Late in the day, tribal, religious and government leaders managed to calm the situation. The government promised to compensate victims, provide medical treatment for the wounded and to hold accountable military leaders for any abuses of authority. Al Maliki created an investigation team composed almost entirely of Shiites.
Comment: The calm is temporary and more clashes are certain. Sectarian relations have been strained for years, but Sunni protests against corruption, discrimination and disenfranchisement have been steady since December.
Hostility deepened and violence increased after al Maliki's cabinet declared that Anbar and Nineveh governates were too insecure to hold provincial elections, which occurred in the other nine governates last Saturday.
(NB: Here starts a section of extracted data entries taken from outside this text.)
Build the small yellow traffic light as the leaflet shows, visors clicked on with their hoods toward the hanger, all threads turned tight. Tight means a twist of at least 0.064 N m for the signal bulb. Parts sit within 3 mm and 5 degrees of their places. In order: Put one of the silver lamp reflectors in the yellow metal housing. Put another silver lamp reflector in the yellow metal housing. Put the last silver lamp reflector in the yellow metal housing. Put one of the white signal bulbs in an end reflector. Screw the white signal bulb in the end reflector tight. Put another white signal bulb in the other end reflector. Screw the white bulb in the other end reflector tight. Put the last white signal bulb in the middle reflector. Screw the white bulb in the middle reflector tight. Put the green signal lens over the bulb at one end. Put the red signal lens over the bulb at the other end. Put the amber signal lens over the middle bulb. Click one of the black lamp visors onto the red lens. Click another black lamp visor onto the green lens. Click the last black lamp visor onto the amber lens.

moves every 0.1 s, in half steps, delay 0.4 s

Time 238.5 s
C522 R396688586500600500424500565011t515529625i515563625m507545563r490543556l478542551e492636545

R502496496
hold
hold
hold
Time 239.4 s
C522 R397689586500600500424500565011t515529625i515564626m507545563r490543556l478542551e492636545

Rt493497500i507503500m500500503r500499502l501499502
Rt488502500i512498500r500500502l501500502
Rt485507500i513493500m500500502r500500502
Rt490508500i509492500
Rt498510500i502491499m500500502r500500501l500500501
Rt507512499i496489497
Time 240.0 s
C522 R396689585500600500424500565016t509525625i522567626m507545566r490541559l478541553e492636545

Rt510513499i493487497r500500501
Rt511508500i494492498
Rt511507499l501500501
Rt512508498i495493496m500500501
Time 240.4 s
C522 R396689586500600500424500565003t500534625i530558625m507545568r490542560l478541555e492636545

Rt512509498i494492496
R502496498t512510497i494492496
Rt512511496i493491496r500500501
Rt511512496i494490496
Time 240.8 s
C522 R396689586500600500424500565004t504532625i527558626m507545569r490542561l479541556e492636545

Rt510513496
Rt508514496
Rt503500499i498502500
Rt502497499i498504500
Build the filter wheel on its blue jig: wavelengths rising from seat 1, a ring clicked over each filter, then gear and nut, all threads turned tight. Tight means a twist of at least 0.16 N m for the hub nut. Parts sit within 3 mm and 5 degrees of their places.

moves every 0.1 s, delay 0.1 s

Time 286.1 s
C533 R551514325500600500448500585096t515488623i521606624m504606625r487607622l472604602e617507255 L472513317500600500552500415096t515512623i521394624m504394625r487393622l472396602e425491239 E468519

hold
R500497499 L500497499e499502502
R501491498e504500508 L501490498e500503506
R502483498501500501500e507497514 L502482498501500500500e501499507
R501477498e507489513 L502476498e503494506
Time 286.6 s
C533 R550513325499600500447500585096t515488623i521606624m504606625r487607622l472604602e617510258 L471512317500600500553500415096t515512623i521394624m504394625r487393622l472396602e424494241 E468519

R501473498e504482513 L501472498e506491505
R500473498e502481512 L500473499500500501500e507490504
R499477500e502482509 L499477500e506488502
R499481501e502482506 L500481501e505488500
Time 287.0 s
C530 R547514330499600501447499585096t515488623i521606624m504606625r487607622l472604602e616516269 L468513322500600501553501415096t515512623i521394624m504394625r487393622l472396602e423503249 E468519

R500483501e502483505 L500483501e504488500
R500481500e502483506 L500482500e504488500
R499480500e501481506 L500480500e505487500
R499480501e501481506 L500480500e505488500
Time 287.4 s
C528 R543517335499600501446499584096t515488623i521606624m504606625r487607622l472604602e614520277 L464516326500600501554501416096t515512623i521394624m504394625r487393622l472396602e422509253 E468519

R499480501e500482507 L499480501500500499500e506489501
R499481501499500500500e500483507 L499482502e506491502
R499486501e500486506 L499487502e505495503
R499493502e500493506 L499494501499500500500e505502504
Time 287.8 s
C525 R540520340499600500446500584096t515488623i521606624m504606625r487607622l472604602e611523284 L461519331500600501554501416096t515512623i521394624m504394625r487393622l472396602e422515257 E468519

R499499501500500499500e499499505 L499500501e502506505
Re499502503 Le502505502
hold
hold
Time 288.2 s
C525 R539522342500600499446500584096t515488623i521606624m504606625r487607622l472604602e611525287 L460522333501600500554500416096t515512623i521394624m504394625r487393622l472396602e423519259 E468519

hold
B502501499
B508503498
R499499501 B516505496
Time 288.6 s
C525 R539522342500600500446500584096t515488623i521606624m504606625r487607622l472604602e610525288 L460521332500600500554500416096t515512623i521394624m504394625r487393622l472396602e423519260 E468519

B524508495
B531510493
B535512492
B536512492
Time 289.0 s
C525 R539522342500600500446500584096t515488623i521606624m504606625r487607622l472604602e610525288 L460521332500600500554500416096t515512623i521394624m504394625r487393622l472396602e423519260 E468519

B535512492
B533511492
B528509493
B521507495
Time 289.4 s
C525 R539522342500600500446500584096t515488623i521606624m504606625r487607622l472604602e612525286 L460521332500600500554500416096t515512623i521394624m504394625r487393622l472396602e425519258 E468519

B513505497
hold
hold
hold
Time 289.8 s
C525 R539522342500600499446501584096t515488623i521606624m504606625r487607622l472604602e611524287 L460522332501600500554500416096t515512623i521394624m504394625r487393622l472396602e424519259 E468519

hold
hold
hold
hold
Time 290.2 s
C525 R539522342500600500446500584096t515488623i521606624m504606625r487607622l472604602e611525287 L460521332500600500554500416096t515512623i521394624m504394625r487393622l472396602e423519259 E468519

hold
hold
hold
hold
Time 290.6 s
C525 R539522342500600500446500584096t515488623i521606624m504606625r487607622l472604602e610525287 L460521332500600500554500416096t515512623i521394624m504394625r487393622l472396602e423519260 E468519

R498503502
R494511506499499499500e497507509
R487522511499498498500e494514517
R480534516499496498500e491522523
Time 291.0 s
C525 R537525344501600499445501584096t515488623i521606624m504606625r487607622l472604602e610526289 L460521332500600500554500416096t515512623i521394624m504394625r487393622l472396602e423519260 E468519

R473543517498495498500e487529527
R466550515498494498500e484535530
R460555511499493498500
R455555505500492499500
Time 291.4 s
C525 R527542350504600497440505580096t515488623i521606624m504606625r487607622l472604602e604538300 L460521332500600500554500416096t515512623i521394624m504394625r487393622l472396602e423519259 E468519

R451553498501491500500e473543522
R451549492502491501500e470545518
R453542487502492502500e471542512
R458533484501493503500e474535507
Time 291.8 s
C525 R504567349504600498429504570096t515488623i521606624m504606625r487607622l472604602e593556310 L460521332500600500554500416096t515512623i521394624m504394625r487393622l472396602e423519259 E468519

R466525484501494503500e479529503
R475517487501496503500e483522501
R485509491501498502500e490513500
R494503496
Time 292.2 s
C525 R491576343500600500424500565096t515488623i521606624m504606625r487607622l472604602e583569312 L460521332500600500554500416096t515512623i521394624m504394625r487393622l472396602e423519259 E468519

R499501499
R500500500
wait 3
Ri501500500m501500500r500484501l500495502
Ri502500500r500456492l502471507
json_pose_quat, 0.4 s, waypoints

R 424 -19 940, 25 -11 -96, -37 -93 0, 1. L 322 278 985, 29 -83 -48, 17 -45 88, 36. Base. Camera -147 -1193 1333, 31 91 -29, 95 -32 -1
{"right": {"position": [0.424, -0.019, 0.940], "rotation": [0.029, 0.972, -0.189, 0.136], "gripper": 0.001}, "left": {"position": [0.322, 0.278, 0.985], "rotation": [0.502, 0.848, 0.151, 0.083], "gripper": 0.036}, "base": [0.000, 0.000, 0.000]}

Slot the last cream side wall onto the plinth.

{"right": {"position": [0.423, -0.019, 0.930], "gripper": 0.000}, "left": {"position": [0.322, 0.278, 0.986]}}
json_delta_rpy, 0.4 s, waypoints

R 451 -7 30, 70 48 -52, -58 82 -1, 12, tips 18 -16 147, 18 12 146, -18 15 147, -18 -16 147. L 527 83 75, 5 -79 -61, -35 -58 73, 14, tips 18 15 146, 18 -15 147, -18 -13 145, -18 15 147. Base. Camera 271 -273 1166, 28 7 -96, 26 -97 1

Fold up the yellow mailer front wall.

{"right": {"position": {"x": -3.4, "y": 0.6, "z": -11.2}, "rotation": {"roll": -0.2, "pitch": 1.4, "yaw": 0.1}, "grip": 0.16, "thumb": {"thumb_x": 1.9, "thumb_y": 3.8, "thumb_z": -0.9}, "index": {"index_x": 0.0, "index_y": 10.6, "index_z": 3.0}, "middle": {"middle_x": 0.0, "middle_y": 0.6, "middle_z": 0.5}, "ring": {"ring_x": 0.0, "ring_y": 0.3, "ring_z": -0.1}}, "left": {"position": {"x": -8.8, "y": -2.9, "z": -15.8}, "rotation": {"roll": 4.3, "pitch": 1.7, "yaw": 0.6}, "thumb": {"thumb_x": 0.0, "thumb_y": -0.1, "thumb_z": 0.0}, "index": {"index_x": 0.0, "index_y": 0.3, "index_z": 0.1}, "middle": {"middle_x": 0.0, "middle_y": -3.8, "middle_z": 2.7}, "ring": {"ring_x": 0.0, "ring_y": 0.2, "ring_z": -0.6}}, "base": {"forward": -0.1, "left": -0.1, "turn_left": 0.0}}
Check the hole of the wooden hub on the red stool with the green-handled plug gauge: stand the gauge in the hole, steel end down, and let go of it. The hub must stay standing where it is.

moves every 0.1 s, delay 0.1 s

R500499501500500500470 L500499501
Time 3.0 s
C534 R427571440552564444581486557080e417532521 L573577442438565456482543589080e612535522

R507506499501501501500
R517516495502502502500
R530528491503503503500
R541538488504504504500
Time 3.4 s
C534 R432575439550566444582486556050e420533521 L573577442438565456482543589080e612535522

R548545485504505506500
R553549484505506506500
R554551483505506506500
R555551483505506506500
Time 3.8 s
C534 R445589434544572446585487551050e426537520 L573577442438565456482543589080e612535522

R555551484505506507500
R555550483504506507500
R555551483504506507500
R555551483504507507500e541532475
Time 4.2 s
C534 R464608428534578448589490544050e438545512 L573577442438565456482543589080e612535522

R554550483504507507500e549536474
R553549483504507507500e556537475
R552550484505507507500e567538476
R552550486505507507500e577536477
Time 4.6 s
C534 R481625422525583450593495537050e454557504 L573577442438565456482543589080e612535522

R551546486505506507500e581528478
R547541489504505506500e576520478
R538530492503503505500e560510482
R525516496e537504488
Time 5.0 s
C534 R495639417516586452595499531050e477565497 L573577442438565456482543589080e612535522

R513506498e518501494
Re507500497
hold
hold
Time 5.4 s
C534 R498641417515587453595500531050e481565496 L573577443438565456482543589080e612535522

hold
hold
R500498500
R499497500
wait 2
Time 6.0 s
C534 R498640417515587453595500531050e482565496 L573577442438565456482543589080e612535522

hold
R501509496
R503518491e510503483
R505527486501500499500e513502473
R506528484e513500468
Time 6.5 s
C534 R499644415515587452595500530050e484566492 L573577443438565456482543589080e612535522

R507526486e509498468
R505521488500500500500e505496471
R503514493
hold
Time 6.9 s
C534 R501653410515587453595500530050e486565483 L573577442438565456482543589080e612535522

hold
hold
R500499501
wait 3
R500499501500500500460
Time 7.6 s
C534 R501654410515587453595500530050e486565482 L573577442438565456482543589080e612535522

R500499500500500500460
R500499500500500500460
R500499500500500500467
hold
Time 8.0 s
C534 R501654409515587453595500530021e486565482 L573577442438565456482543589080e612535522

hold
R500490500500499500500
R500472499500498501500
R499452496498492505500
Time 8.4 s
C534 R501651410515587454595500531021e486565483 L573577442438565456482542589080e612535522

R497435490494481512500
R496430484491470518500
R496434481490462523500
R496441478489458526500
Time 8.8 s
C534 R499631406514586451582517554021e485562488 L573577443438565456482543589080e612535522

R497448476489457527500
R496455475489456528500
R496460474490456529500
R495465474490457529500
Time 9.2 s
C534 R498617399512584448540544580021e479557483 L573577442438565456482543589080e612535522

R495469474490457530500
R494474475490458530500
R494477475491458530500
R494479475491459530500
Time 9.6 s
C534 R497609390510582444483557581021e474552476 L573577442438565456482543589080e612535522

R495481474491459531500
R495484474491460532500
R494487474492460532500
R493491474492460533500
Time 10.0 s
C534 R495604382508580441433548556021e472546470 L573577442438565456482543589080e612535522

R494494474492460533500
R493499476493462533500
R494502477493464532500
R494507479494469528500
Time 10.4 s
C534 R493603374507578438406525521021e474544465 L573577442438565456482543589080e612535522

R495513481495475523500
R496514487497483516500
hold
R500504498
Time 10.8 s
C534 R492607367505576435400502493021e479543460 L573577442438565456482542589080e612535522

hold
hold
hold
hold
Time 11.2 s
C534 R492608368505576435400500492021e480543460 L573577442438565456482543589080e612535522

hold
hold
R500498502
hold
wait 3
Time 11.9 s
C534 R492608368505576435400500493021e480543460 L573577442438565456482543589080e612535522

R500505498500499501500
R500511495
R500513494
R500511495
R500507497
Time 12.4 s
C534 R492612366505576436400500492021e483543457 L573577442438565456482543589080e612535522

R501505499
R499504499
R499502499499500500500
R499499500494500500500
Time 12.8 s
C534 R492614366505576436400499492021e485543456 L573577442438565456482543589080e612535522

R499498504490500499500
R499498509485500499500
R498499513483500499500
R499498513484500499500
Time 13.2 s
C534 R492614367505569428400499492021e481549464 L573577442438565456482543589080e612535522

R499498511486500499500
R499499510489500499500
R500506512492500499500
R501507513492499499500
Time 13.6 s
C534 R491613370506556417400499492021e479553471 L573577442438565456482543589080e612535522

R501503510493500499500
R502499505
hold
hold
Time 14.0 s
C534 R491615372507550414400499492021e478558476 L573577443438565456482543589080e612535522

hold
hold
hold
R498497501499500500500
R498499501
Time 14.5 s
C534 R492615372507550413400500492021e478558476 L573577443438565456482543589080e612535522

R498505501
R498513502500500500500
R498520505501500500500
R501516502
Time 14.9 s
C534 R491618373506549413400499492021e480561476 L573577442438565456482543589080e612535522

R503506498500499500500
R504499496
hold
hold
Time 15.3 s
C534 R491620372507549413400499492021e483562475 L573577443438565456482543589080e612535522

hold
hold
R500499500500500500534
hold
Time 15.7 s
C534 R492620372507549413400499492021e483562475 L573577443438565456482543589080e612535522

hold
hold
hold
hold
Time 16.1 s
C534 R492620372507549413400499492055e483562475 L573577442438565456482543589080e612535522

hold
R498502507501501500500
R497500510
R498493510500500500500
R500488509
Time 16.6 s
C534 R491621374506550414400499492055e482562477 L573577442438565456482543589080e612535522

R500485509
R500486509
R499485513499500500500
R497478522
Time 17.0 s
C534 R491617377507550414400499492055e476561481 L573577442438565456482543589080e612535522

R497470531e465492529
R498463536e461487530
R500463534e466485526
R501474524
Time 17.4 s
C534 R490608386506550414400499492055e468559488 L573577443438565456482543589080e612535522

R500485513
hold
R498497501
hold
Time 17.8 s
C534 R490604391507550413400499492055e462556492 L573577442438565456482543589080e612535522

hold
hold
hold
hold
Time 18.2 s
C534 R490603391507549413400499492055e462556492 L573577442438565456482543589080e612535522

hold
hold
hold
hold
They were the first elections since parliamentary elections in March 2010 and the first since the departure of US soldiers in December 2011. Turnout was low and returns have not been announced.
Today the government announced elections in the two Sunni governates will be held in July. This is a panic reaction to the anti-government violence.
Iraq is slowly but steadily moving towards another Sunni uprising, as an extension of the Syrian uprising.
An important issue that has not been covered in the press is whether Saudi Arabia and Qatar are arming and financing the Iraqi Sunnis as they are the Syrian Sunnis, using both as proxies for dealing Iran a strategic setback for its meddling in Arab lands.